Rring, rring. Rring, rring.
The phone startled me. I wasn’t as used to Bruce’s ringtone as I thought. I walked away from Patty and Andrew and clicked on.
“Hey, Sophie.” Judy Donohue’s voice. “I was so glad to hear about Jenn. Whew, huh? Have you seen her?”
“No, not yet. I’m getting bits and pieces that say she might be able to go home in a week or so.”
“Home home, or back to school?”
“To Fitchburg, most likely.”
“Any word about returning to school?”
“No. How’d you find me at this number, by the way?”
“Virgil gave me Bruce’s number. He said he had your phone and you had Bruce’s. I didn’t ask why.”
“Long story.”
“Listen, I have Virgil’s car.”
“You have Virgil’s car?” I parroted.
“Long story.”
We both laughed.
“I can pick you up at the hospital,” Judy said.
“Thanks, but you don’t have to do that. Patty, Jenn’s roommate, has a car. She’ll be able to take me home.”
“I was hoping to talk to you,” Judy said.
“Another long story?”
“All good,” Judy said.
“What’s convenient for you?” I asked.
“I can be there in ten or fifteen.”
“That will work. I doubt that I’ll get in to see Jenn tonight anyway. I’ll wait for you at the main entrance so you won’t have to park.”
I clicked off, with a smile. Jenn was awake and Judy had a go
od story to tell me.
I assured Andrew and Patty that I was all set for a ride home from the hospital with Judy and sent them on their way.
Andrew issued a parting reminder over his shoulder. “See you tomorrow, Dr. Knowles. Don’t forget, I’m going to work on your email problem after our seminar. Be thinking of an appropriate e-punishment for the hacker.”
“Done,” I said. My evil twin had already decided to find a way to spam the culprit with ads for the puzzle magazines that featured my submissions.
I gathered my cumbersome winter wear, ready to locate the correct color-coded line to the hospital’s exit. Halfway into my heavy jacket, I saw Mr. and Mrs. Marshall walking toward me, from the other side of the glass-topped double doors of the waiting room.
A cautiously optimistic smile adorned each of their faces, one that said there was hope for their family. Mrs. Marshall pushed through the door and approached me with her arms open and gave me a tearful hug, a surprise, since I hadn’t felt that we’d connected over the past few days.
Mr. Marshall waited his turn then said, “Dr. Knowles, we’re glad to see you. Andrew and the girls said you’d get here as soon as you could.”
“She wants to talk to you,” Mrs. Marshall said, stepping back and taking a deep, audible breath. She dabbed at her eyes and smoothed her skirt, the same one I’d seen the first day of Jenn’s hospital stay. “Do you mind going in? The doctor says she should be okay for another few minutes, then she has to take a pill and, I guess, that puts her to sleep.”

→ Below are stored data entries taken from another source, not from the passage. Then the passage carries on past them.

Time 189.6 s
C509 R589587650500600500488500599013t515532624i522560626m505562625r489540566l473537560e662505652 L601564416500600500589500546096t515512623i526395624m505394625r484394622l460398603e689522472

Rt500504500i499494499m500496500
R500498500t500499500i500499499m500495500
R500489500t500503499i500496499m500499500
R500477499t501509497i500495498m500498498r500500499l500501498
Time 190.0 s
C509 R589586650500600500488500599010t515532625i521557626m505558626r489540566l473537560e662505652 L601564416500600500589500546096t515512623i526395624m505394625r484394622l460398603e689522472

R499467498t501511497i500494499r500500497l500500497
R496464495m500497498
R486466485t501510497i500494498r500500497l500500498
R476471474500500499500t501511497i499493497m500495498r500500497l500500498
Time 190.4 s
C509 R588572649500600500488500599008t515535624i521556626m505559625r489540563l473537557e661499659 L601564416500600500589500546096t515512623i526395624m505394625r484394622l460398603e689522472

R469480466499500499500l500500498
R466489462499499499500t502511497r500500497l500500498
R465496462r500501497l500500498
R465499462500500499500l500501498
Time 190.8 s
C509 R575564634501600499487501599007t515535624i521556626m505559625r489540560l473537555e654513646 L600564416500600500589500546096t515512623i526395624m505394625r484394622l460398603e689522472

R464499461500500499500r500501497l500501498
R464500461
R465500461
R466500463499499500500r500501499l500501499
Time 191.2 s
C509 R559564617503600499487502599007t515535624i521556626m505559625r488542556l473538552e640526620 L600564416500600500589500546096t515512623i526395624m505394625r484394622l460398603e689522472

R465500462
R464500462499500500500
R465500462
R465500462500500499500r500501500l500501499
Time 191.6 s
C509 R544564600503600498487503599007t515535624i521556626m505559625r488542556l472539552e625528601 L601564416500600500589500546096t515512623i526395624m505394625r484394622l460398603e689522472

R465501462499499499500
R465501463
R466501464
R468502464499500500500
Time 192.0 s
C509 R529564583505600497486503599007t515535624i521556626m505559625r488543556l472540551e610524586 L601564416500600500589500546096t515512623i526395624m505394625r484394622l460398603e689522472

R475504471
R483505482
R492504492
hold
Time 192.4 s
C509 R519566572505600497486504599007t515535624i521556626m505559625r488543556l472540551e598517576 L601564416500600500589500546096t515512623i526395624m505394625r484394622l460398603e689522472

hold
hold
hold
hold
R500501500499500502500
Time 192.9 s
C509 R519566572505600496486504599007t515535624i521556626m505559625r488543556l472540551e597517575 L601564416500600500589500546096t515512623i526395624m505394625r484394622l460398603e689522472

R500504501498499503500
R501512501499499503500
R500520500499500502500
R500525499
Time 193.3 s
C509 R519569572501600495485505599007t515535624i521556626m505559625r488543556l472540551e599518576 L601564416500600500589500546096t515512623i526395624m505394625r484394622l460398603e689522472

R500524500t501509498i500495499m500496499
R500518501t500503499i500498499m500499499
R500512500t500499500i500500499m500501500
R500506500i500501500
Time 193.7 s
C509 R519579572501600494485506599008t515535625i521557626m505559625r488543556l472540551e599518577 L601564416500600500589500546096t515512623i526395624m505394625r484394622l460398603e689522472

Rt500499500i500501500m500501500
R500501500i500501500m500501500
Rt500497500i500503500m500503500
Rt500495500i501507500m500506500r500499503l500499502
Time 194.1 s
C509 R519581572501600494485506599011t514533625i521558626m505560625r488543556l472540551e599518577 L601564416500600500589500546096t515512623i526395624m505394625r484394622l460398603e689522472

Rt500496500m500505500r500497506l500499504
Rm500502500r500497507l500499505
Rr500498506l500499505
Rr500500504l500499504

“But just sleep, that’s all,” Mr. Marshall said. I understood that he meant “not another coma.”
I did my best not to knock them over on my way to Jenn’s room.
• • •
It was all I could do to maintain a smile at the sight of my heavily bandaged and bruised student. Jenn was surrounded by lifelines of tubes and blipping green lines that made it difficult for me to believe she’d be leaving the hospital anytime soon. I tried to adjust my breathing to avoid large doses of whatever foul-smelling chemicals were nearby. I hoped they weren’t being pumped through Jenn, or any other patient. I had great admiration for Jenn’s parents, keeping up their spirits in the face of the sights, sounds, and smells in the tiny room, for their daughter’s sake.